BABY YAR
Adaptation française de la traduction en langue anglaise (1996) par Benjamin OKOPNIK
du poème de Yevgeni YEVTUSHENKO ( écrit en 1961)
Point de stèle funéraire en mémorial de Baby Yar.
Rien qu’une falaise abrupte, la plus fruste des sépultures.
Et m’y voici, épouvanté.
Je me découvre aussi vieux, aujourd’hui,
Que la race entière du peuple juif.
Je me revois antique fils d’Israël.
Errant sur cent chemins hors de l’Egypte ancienne
Jusqu’à ce lieu, à l’ombre de la croix, massacré, torturé,
Qui m’impute jusqu’aujourd’hui le stigmate des clous sanglants.
Je me sens transformé en l’âme de Dreyfus le proscrit. (1)
Les Philistins m’ont trompé, ils osent encore me juger.
Ils m’ont piégé, encagé. Sans cesse soupçonné, emprisonné,
Ils me persécutent, crachent sur moi, me calomnient, tandis que
Les gracieuses poupées dans leurs atours en dentelles frétillent
En m’injuriant, pointant sur mon visage le poignard de leurs ombrelles.
Je me retrouve gamin à Belostok (2)
Sang jaillissant, répandu sur les sols,
Des patrons de tavernes enragés contre moi
M’empestent de leur puanteur mêlée de vodka et d’oignon.
A coup de bottes je fus assommé, gisant à bout de force.
En vain ai-je imploré la populace en plein pogrom
De ne plus hurler à la fois "Mort aux Juifs" et "Sauvons notre Russie" !
Ma mère a été violentée par un prêtre.
O, Russie de mon cœur, je te connais bien,
Faisceau de nations, unies en ta vérité profonde.
Trop souvent ceux dont les mains se souillèrent d’ordure
Ont profané ton nom sacré, en n’affirmant que leur haine.
Je connais toute la tendresse de ma terre natale.

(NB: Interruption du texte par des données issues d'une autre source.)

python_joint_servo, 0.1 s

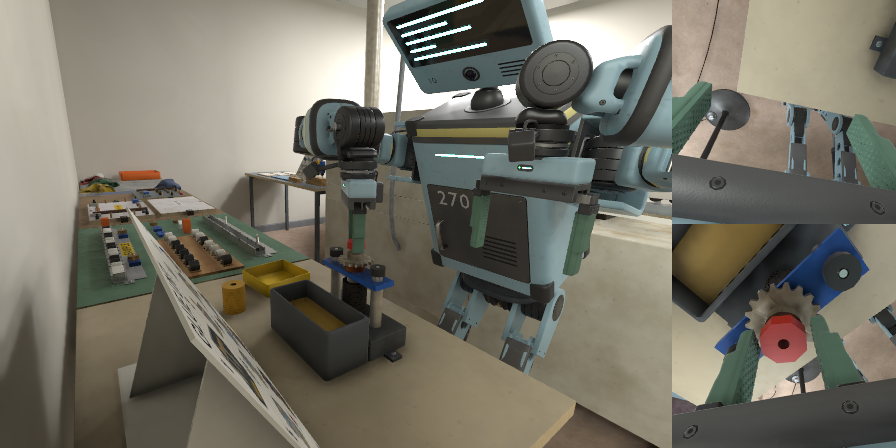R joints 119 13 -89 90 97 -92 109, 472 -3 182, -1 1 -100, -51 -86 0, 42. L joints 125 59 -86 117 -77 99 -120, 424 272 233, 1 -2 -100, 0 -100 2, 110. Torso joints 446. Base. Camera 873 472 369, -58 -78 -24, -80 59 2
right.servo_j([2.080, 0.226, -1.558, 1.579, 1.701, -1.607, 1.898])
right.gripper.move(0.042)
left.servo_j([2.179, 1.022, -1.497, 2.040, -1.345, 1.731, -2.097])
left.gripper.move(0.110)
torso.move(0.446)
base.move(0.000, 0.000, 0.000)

Comme il est méprisable que sans aucun scrupule
Les ligues antisémites se soient investies d’elles mêmes
En tant qu’"Union du Peuple Russe !" (3)
Il me semble que je suis moi-même devenu Anna Frank,
Tout aussi transparent, tel le plus fin rameau d’Avril,
En moi revit l’amour, toute autre phrase resterait vaine,
Echangeons seulement nos regards, les yeux dans les yeux.
Il y a si peu à voir, et si peu même à sentir !

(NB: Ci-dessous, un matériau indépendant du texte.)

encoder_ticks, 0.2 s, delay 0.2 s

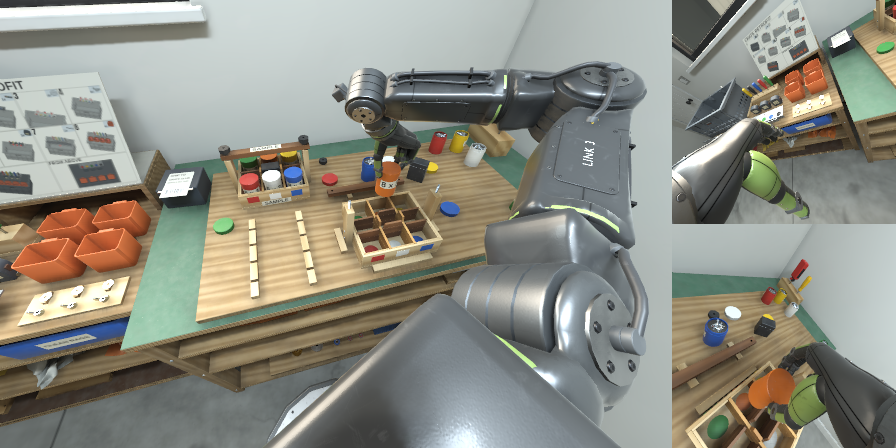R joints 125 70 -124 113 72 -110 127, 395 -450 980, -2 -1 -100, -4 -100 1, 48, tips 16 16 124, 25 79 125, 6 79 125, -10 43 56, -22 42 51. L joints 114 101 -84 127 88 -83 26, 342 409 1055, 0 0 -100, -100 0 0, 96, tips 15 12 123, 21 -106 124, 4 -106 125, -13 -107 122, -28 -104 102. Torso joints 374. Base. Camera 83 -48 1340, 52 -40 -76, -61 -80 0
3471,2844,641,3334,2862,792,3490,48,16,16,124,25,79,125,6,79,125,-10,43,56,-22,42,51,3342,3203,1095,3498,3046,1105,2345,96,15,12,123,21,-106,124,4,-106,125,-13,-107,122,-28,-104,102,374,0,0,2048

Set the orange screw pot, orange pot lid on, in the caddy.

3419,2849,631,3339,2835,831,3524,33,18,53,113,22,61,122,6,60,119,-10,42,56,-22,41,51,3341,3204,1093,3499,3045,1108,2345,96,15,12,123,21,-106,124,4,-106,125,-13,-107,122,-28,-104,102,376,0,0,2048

Interdits nous sont les feuillages, défendu de regarder le ciel,
Seul nous est-il permis, dans notre cache obscure,
Très tendrement, d’échanger nos baisers.
- "On arrive !"
- "Oh non, ne crains point – ce sont les bruissements
Du printemps lui-même. Il arrive avec ardeur.
Pose bien vite tes lèvres sur les miennes !"
- "Ils vont enfoncer la porte !"
- "Non, ce ne sont que les bris des glaces de l’hiver qui résonnent …"
De folles herbes frémissent sur Baby Yar,
Les arbres observent, solennels, comme siégeant en jugement.
Tout ici hurle, dans le silence, et, chapeau bas,
Je sens ma chevelure qui blanchit.
Et moi-même, dans un long cri d’horreur silencieux
Au-dessus de ces milliers d’innocents ensevelis,
Je redeviens chacun des vieillards ici égorgés,
De même que chaque tendre enfant ici assassiné.
Pas une fibre de mon corps ne pourra l’oublier.
Puisse l’ "Internationale" n’être plus entonnée ni célébrée (4)
Que lorsque, pour toujours, sera enfoui sous terre et oublié
Le dernier des antisémites ayant pu se trouver au monde.
Il n’est pas dans mon sang la moindre goutte de sang juif,
Mais, tel , je suis un juif aux yeux des antisémites
Qui me haïssent dans leur passion destructrice…
Et c’est ainsi que je me prétends être un véritable Russe.